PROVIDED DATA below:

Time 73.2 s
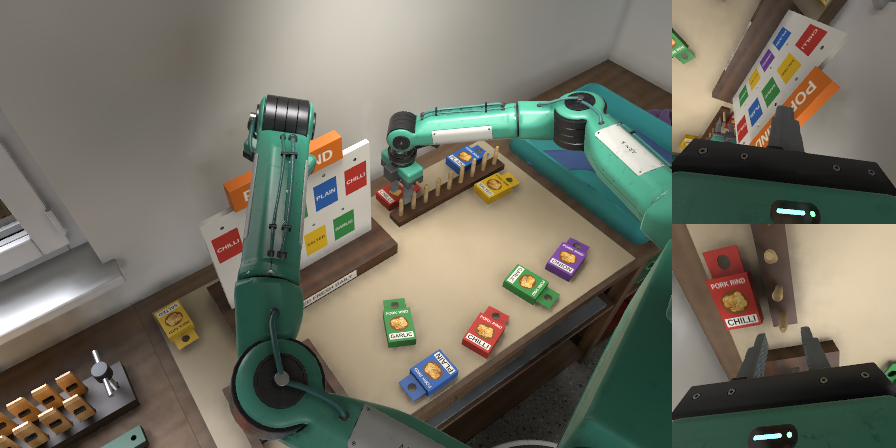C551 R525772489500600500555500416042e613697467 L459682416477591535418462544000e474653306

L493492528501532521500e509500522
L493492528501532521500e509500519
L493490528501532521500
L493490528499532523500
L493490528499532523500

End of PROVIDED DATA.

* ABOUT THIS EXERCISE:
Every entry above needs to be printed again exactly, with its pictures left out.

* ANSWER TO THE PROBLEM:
Time 73.2 s
C551 R525772489500600500555500416042e613697467 L459682416477591535418462544000e474653306

L493492528501532521500e509500522
L493492528501532521500e509500519
L493490528501532521500
L493490528499532523500
L493490528499532523500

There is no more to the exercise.